Il solito noioso video passò sullo schermo, ormai il solito da 100 anni da quel che raccontavano. Dom non lo guardò neanche, ormai lo sapeva a memoria: tutti lo conoscevano a memoria. Inoltre aveva ben altro a cui pensare: quell’anno si sarebbe offerto volontario. Aveva passato tutta la sua vita ad allenarsi per quel momento, eppure non era tranquillo, non gli andava giù l’idea di andare lì e rischiare di morire o dover uccidere per non soccombere.
Suo fratello, dici anni prima, era riuscito a vincere, riempiendo d’orgoglio i suoi genitori. Ma, da quando era tornato, non è più lo stesso. Era cupo, sempre di cattivo umore e, soprattutto, sempre ubriaco. Non voleva fare la sua fine, avrebbe preferito morire piuttosto.
Lilly Campbell si riavvicinò al microfono e, come da manuale, terminò con “Felici Hunger Games! E possa la buona sorte essere sempre a vostro favore!”. La donna era per la prima volta la rappresentatrice del distretto uno: aveva dei lunghissimi capelli lisci, sotto rosa e sopra turchese, con una frangetta a onda. Indossava un abito turchese a pois rosa vecchio stile: il corpetto era molto aderente, in vita aveva una cintura bianca e la gonna era ampia, molto ampia. Aveva dei tacchi bianchi alti 20 cm se non di più con delle borchie fucsia sulla punta e sul tacco. Il viso era tinto di bianco, con degli occhi contornati di blu e con delle ciglia chilometriche, le labbra sempre fucsia e del fard sulle guance rosa. Era snella e, indipendentemente dai tacchi, molto alta.
Il ragazzo sbuffò: il momento si stava avvicinando sempre di più.
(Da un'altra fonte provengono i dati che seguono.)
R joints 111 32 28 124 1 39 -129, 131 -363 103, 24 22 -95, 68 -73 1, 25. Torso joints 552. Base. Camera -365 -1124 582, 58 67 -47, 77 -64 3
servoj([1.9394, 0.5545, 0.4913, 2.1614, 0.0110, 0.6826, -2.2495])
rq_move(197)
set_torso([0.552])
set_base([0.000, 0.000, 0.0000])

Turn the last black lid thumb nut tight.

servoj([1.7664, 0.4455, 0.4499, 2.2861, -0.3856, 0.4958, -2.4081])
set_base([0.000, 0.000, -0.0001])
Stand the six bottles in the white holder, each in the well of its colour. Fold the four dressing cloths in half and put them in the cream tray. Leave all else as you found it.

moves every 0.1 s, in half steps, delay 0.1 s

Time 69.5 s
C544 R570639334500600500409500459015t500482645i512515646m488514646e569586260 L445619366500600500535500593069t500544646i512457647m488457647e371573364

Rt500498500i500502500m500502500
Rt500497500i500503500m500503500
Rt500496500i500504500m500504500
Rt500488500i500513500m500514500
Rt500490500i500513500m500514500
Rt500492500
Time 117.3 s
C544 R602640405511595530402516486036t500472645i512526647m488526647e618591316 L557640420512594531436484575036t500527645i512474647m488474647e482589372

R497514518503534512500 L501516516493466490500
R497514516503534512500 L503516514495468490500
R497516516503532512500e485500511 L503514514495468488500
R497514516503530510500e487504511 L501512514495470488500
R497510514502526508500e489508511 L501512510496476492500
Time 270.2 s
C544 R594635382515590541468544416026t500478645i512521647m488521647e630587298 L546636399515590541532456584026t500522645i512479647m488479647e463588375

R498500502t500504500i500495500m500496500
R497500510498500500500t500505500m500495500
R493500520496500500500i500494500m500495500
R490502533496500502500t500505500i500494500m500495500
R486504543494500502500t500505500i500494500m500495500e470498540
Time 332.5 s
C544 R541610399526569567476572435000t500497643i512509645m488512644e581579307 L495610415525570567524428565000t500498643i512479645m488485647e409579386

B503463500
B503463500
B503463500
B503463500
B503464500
Era nervoso, troppo per tutto il tempo che aveva passato per prepararsi.
“Prima le signore. Qualche volontario?” squillò Lilly e, non avendo risultati, si avviò verso la boccia e tirò fuori un nome.
“E la fortunata è - aprì il bigliettino - Coral White” nel settore delle ragazze quindicenni si alzò un ‘ooh’ e tutti si girarono verso una ragazza dai capelli ricci rossi e gli occhi azzurri. Non sembrava spaventata, anzi, uscì dal gruppo con disinvoltura, con la più totale tranquillità negli occhi. Salì sul palco e, sorridendo, strinse la mano a Vito e Opra, i mentori, e il sindaco Martinez.
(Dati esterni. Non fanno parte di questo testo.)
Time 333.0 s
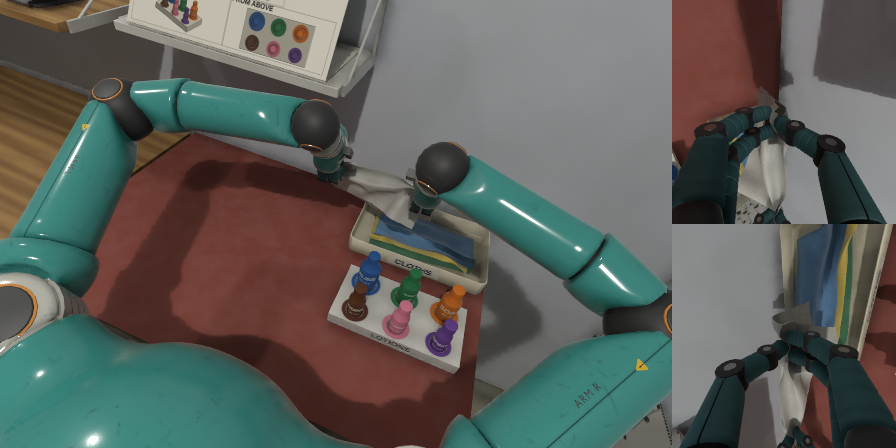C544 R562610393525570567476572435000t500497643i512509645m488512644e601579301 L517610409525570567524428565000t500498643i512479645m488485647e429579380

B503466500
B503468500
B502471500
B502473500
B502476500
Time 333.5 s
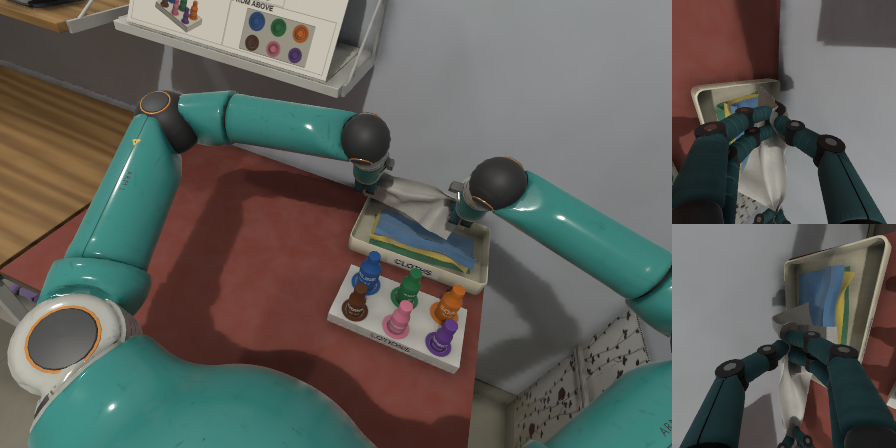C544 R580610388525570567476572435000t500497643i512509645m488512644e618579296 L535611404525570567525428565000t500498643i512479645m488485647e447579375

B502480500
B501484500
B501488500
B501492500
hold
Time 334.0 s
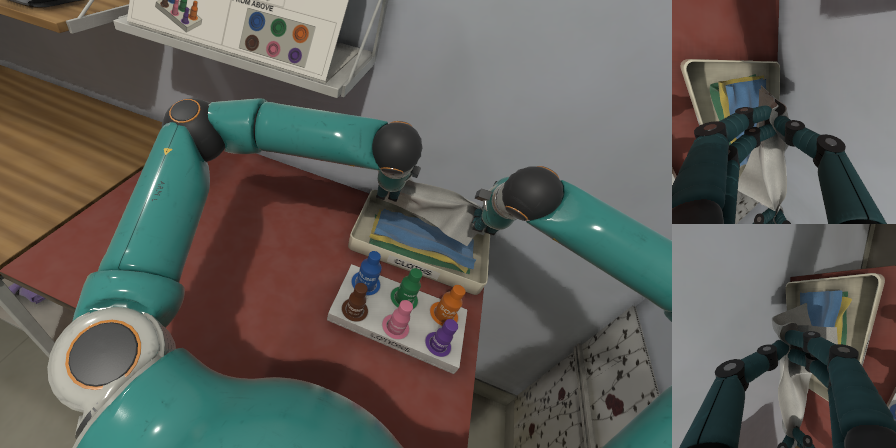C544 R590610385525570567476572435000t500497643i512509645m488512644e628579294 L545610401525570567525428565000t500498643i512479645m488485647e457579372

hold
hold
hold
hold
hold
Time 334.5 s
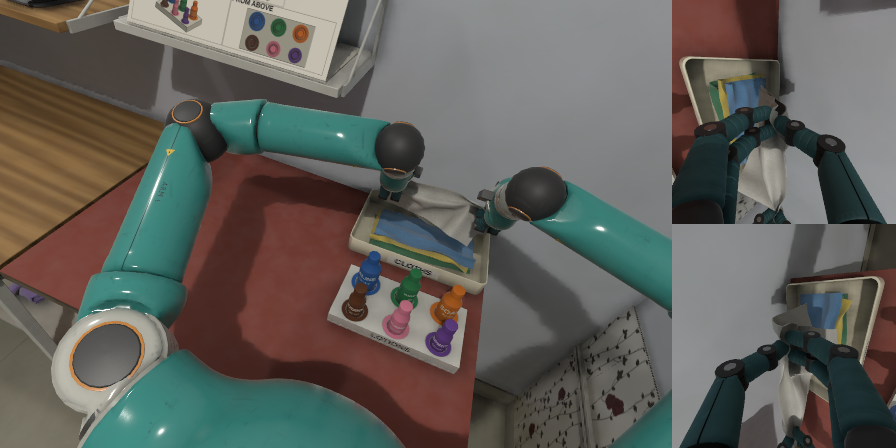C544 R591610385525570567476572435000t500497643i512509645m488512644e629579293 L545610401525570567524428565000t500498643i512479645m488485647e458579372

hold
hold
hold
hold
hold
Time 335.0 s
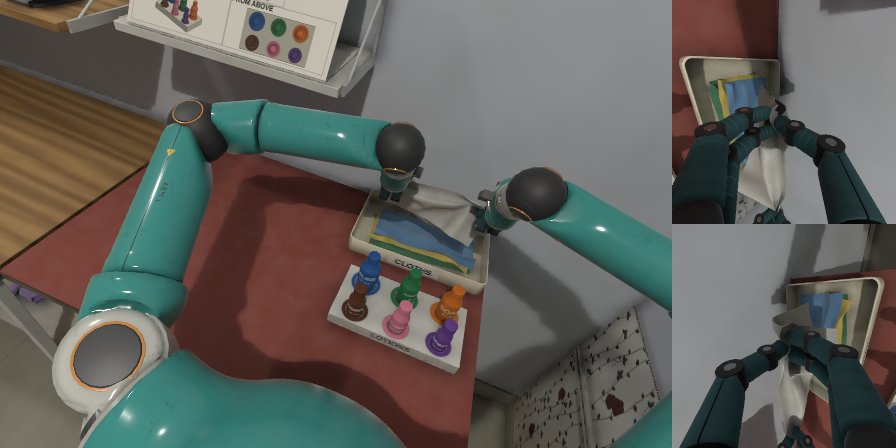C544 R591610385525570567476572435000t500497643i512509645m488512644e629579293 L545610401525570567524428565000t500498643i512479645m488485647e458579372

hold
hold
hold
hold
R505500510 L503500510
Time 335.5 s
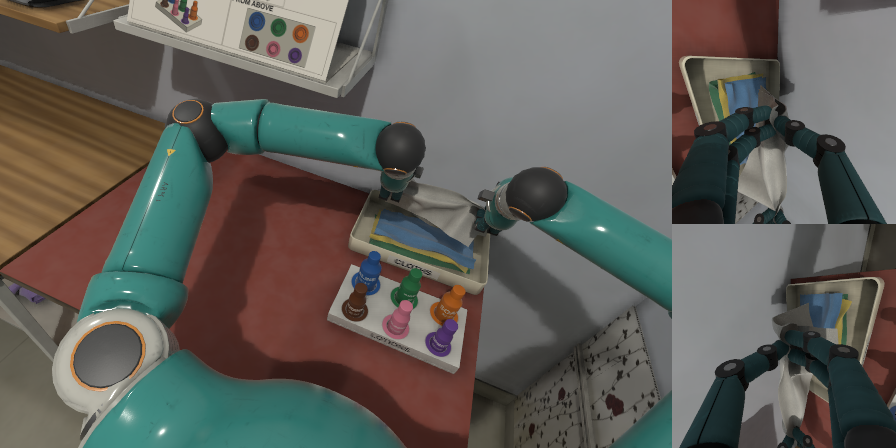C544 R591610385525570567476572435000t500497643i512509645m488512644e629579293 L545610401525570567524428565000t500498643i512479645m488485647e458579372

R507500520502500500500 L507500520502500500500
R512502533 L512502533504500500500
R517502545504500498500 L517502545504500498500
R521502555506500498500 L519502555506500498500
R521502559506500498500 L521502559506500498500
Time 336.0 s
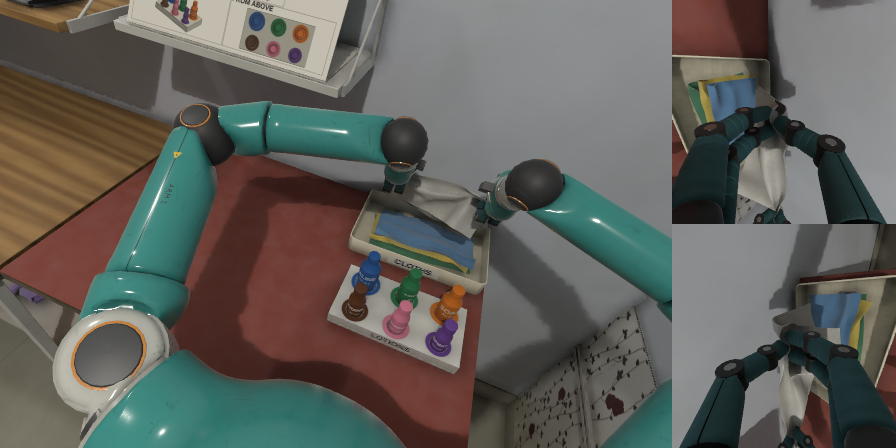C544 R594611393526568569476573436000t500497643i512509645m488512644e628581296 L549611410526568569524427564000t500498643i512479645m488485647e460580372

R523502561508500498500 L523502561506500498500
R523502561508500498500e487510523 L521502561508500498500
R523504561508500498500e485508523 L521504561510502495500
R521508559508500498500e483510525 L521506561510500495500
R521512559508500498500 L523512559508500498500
“Ora - continuò l’accompagnatrice - passiamo ai maschi… Qualche volontario?” il silenzio calò nel settore dei maschi; tutti sapevano che Dom si sarebbe offerto volontario. Uscì dalla folla e si avviò al palco. Il terrore si impadronì di lui, ma non poteva lasciarlo a vedere, non doveva farlo.
Salì sul palco e fece esattamente ciò che aveva fatto Coral.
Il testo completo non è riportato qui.